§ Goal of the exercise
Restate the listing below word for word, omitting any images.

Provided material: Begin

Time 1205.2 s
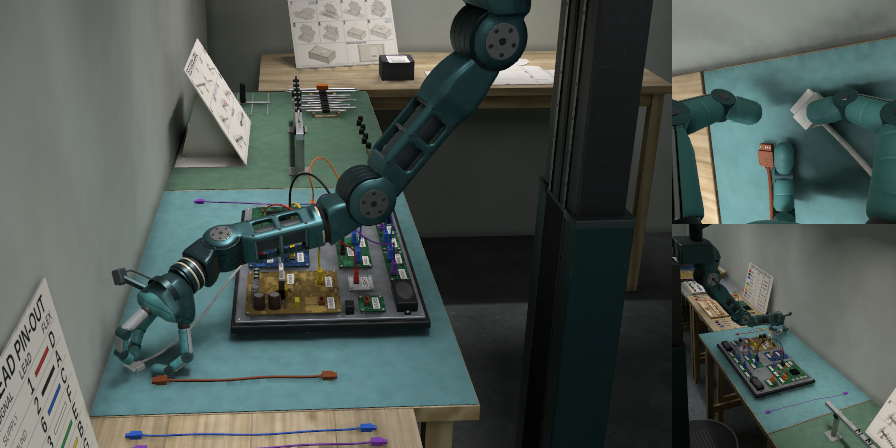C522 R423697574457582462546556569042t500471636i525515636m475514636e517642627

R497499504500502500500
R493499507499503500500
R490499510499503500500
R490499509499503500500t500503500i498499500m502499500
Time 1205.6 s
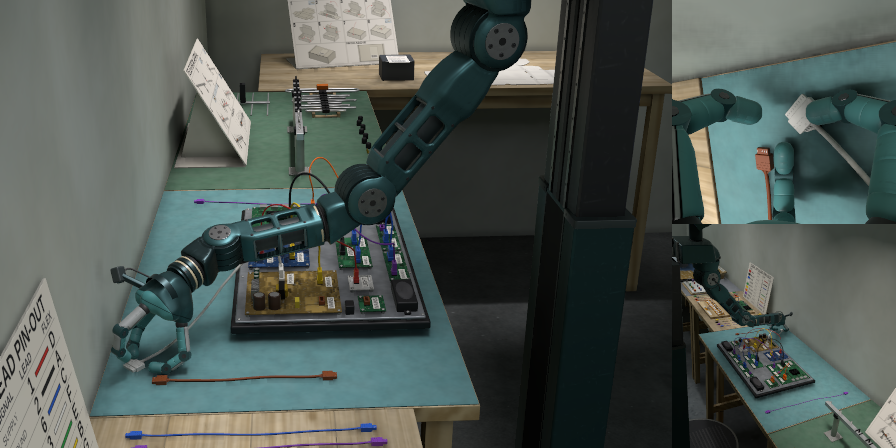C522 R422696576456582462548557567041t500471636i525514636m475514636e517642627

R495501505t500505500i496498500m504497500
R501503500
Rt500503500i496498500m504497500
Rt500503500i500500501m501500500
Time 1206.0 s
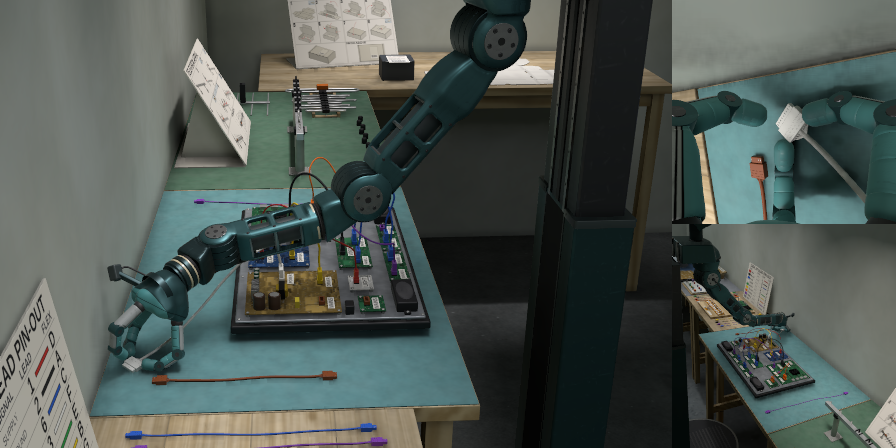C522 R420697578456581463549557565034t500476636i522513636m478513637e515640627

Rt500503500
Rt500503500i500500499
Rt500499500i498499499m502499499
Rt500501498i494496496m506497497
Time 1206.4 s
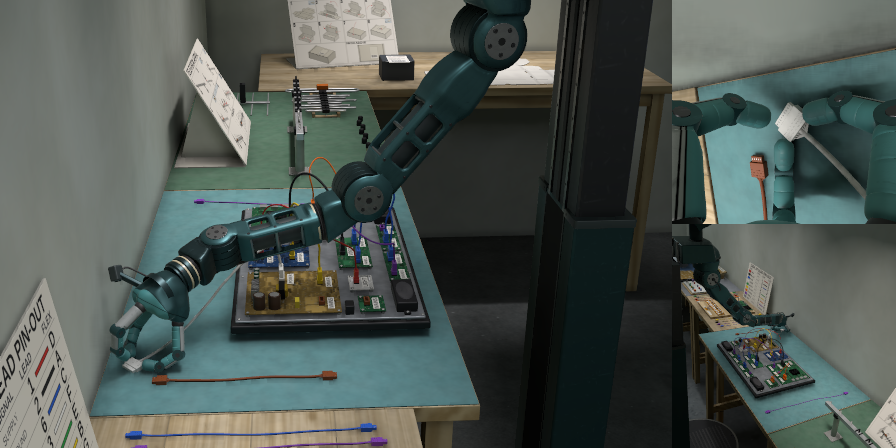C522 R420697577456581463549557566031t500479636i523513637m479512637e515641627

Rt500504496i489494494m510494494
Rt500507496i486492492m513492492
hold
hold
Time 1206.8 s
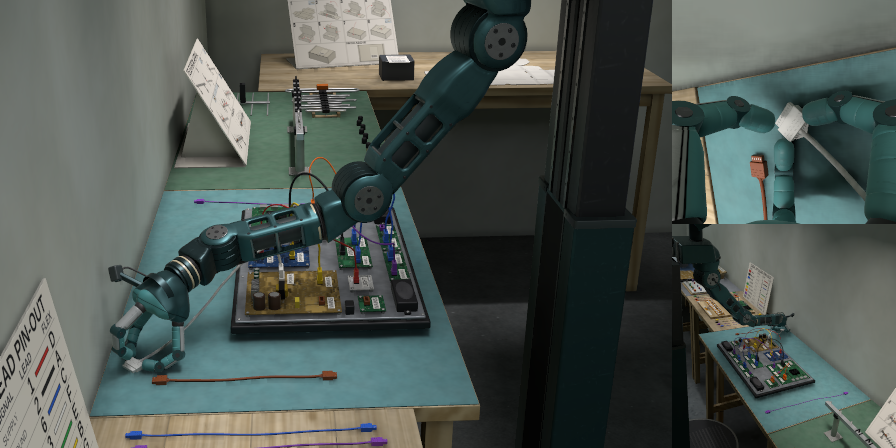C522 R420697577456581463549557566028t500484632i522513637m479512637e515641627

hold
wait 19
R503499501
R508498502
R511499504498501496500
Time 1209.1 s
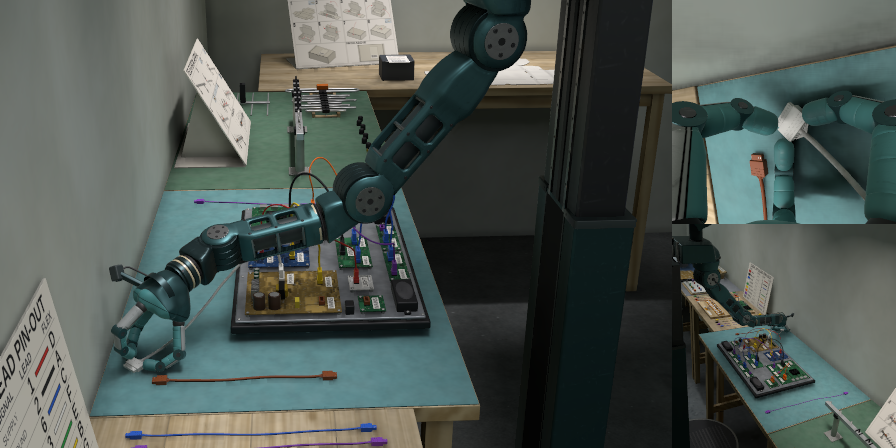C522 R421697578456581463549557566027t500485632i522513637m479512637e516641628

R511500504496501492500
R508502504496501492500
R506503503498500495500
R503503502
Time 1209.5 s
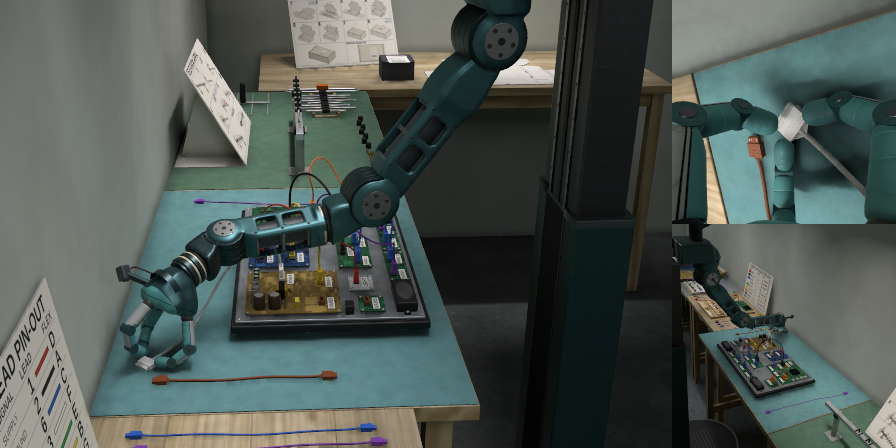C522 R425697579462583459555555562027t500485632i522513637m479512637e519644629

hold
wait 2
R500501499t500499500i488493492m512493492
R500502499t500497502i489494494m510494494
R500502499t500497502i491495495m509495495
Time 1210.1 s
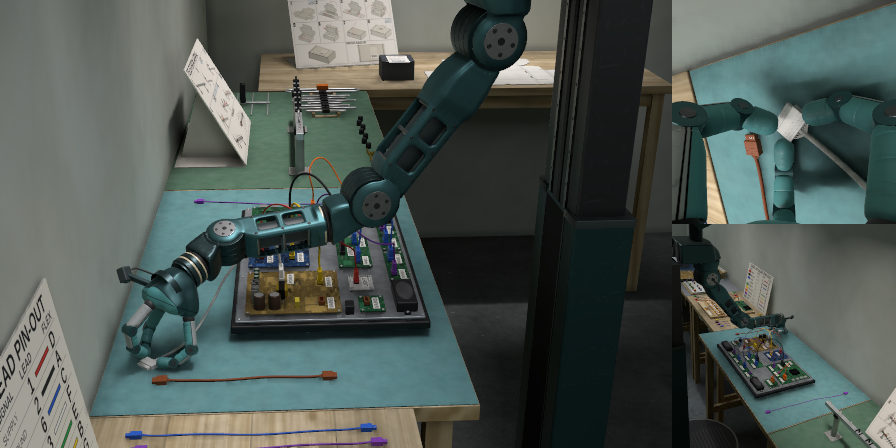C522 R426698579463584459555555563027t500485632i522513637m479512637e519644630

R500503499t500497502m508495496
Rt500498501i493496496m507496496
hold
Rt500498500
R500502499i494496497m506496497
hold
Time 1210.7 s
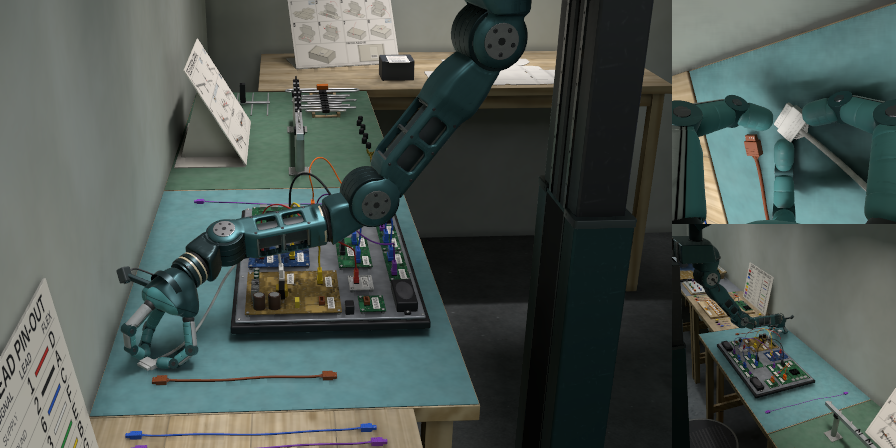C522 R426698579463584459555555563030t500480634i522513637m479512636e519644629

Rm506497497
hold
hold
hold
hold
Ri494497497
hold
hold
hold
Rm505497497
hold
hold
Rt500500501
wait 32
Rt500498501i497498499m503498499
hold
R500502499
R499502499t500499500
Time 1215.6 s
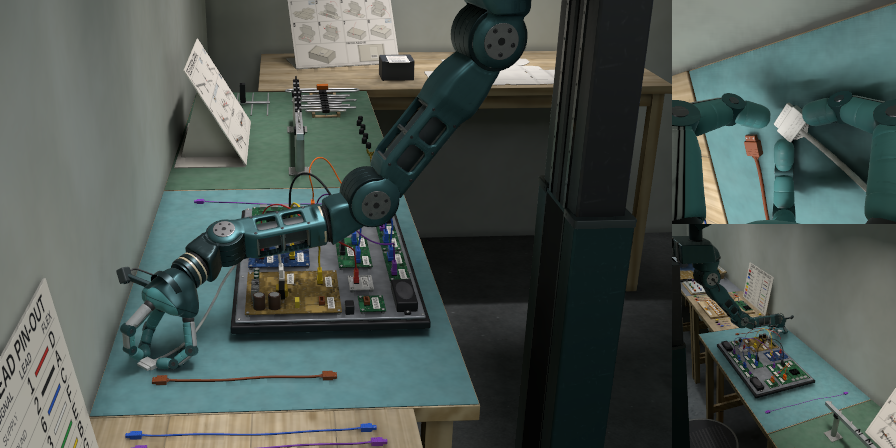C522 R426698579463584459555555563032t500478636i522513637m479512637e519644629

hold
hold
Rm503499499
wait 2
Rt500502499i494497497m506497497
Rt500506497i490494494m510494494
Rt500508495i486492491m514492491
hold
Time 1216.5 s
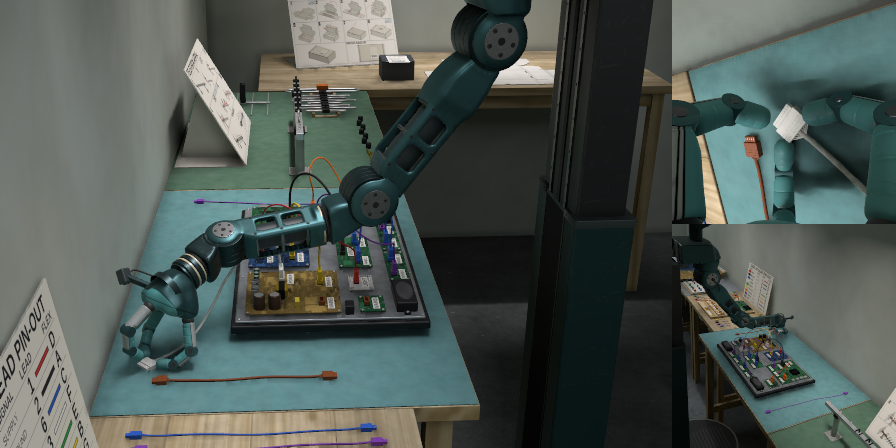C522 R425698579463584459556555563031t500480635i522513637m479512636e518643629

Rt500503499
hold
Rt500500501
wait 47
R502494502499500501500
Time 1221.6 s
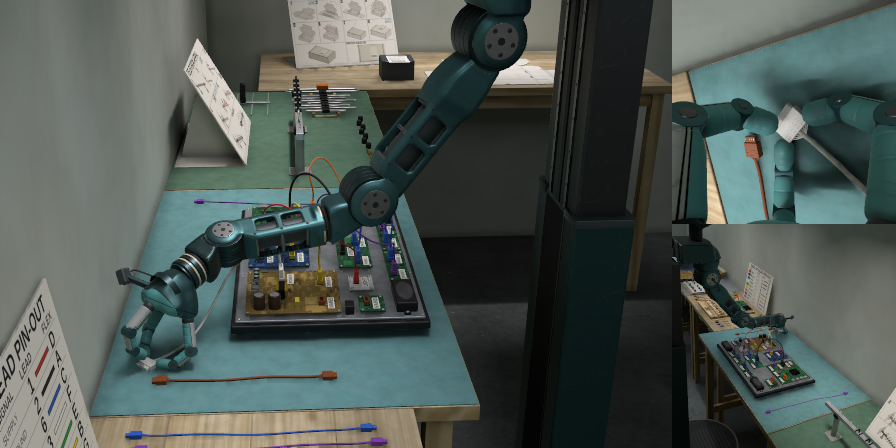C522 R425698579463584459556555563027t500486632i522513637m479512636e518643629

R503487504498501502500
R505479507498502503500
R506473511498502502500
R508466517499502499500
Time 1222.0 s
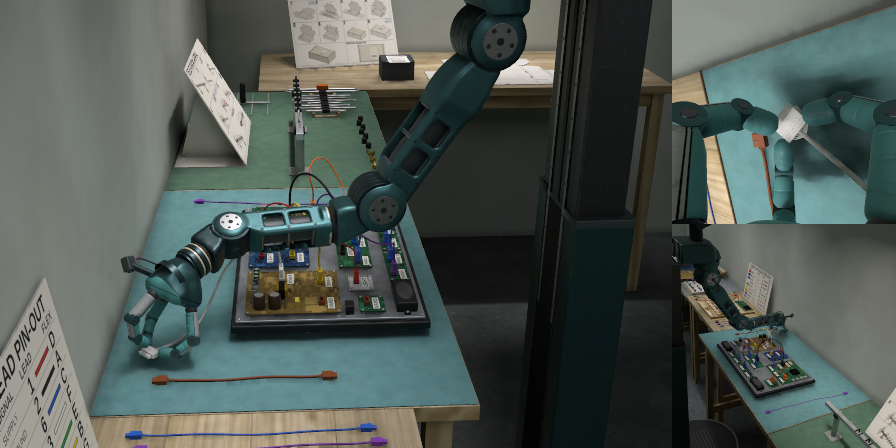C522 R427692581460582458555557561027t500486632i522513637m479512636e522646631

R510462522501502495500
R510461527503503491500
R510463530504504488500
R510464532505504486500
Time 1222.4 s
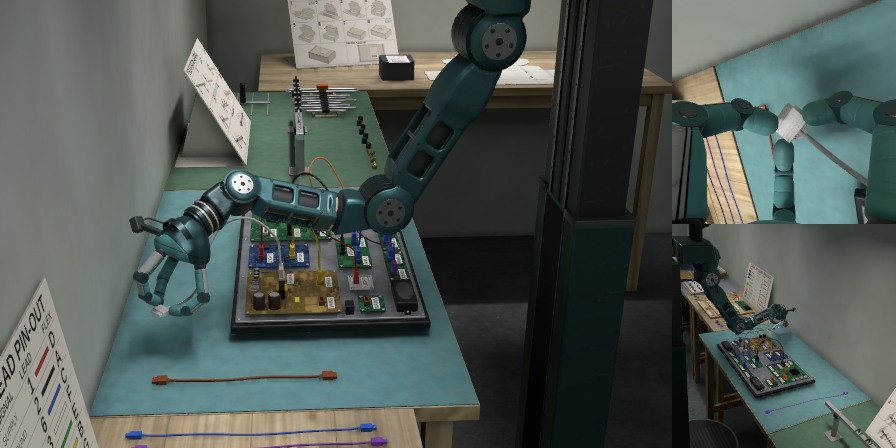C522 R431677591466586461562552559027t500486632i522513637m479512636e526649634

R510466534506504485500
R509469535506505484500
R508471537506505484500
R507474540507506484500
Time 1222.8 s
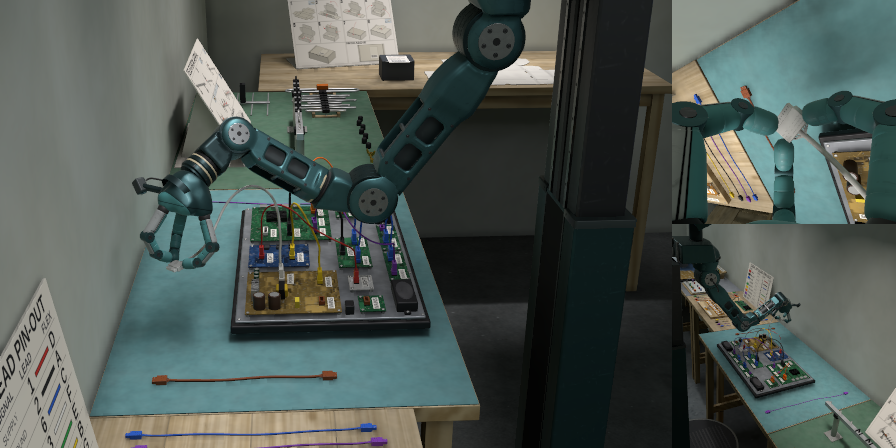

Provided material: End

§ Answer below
Time 1205.2 s
C522 R423697574457582462546556569042t500471636i525515636m475514636e517642627

R497499504500502500500
R493499507499503500500
R490499510499503500500
R490499509499503500500t500503500i498499500m502499500
Time 1205.6 s
C522 R422696576456582462548557567041t500471636i525514636m475514636e517642627

R495501505t500505500i496498500m504497500
R501503500
Rt500503500i496498500m504497500
Rt500503500i500500501m501500500
Time 1206.0 s
C522 R420697578456581463549557565034t500476636i522513636m478513637e515640627

Rt500503500
Rt500503500i500500499
Rt500499500i498499499m502499499
Rt500501498i494496496m506497497
Time 1206.4 s
C522 R420697577456581463549557566031t500479636i523513637m479512637e515641627

Rt500504496i489494494m510494494
Rt500507496i486492492m513492492
hold
hold
Time 1206.8 s
C522 R420697577456581463549557566028t500484632i522513637m479512637e515641627

hold
wait 19
R503499501
R508498502
R511499504498501496500
Time 1209.1 s
C522 R421697578456581463549557566027t500485632i522513637m479512637e516641628

R511500504496501492500
R508502504496501492500
R506503503498500495500
R503503502
Time 1209.5 s
C522 R425697579462583459555555562027t500485632i522513637m479512637e519644629

hold
wait 2
R500501499t500499500i488493492m512493492
R500502499t500497502i489494494m510494494
R500502499t500497502i491495495m509495495
Time 1210.1 s
C522 R426698579463584459555555563027t500485632i522513637m479512637e519644630

R500503499t500497502m508495496
Rt500498501i493496496m507496496
hold
Rt500498500
R500502499i494496497m506496497
hold
Time 1210.7 s
C522 R426698579463584459555555563030t500480634i522513637m479512636e519644629

Rm506497497
hold
hold
hold
hold
Ri494497497
hold
hold
hold
Rm505497497
hold
hold
Rt500500501
wait 32
Rt500498501i497498499m503498499
hold
R500502499
R499502499t500499500
Time 1215.6 s
C522 R426698579463584459555555563032t500478636i522513637m479512637e519644629

hold
hold
Rm503499499
wait 2
Rt500502499i494497497m506497497
Rt500506497i490494494m510494494
Rt500508495i486492491m514492491
hold
Time 1216.5 s
C522 R425698579463584459556555563031t500480635i522513637m479512636e518643629

Rt500503499
hold
Rt500500501
wait 47
R502494502499500501500
Time 1221.6 s
C522 R425698579463584459556555563027t500486632i522513637m479512636e518643629

R503487504498501502500
R505479507498502503500
R506473511498502502500
R508466517499502499500
Time 1222.0 s
C522 R427692581460582458555557561027t500486632i522513637m479512636e522646631

R510462522501502495500
R510461527503503491500
R510463530504504488500
R510464532505504486500
Time 1222.4 s
C522 R431677591466586461562552559027t500486632i522513637m479512636e526649634

R510466534506504485500
R509469535506505484500
R508471537506505484500
R507474540507506484500
Time 1222.8 s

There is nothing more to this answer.